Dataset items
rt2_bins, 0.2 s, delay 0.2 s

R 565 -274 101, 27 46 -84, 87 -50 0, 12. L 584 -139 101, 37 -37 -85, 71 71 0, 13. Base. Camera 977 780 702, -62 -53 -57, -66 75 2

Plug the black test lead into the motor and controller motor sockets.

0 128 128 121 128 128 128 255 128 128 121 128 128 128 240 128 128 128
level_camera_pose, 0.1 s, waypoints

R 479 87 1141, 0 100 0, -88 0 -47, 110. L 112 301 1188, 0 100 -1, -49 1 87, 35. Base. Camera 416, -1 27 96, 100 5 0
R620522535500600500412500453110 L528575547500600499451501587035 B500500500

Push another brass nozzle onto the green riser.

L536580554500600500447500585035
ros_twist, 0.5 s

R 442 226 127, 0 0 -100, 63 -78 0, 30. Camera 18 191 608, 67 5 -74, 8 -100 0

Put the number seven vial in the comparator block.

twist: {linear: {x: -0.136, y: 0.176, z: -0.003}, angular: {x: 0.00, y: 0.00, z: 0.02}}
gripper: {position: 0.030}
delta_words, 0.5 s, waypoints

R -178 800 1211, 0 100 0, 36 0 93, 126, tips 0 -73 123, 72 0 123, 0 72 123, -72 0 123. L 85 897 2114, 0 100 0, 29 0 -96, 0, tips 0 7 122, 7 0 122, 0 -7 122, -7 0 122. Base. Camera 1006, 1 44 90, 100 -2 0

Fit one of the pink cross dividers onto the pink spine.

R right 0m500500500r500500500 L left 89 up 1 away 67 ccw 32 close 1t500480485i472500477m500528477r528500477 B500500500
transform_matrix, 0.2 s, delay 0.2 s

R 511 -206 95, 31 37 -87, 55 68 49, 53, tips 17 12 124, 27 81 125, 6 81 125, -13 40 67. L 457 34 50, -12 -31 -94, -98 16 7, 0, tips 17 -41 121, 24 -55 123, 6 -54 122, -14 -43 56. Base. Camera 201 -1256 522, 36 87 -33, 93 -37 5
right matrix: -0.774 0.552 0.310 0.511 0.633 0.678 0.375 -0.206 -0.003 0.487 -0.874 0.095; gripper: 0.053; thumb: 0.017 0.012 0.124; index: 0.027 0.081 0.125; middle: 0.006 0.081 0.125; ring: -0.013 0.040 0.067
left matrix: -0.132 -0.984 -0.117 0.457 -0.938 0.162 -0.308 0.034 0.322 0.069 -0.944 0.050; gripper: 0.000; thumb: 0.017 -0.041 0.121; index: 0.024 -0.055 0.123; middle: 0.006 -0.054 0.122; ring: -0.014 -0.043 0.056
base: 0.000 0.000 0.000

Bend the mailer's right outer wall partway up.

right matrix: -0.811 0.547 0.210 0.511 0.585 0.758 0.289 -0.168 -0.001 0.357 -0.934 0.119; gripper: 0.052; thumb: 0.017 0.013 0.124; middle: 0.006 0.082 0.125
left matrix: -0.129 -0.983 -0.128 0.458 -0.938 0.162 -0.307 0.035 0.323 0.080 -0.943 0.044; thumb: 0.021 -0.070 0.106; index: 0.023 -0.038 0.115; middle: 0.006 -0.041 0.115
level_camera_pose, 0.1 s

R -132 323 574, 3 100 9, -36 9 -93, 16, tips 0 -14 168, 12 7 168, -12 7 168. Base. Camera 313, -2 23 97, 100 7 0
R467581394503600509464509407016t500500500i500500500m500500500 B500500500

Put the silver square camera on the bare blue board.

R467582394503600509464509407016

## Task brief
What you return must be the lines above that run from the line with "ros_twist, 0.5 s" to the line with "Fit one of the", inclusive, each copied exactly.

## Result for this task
ros_twist, 0.5 s

R 442 226 127, 0 0 -100, 63 -78 0, 30. Camera 18 191 608, 67 5 -74, 8 -100 0

Put the number seven vial in the comparator block.

twist: {linear: {x: -0.136, y: 0.176, z: -0.003}, angular: {x: 0.00, y: 0.00, z: 0.02}}
gripper: {position: 0.030}
delta_words, 0.5 s, waypoints

R -178 800 1211, 0 100 0, 36 0 93, 126, tips 0 -73 123, 72 0 123, 0 72 123, -72 0 123. L 85 897 2114, 0 100 0, 29 0 -96, 0, tips 0 7 122, 7 0 122, 0 -7 122, -7 0 122. Base. Camera 1006, 1 44 90, 100 -2 0

Fit one of the pink cross dividers onto the pink spine.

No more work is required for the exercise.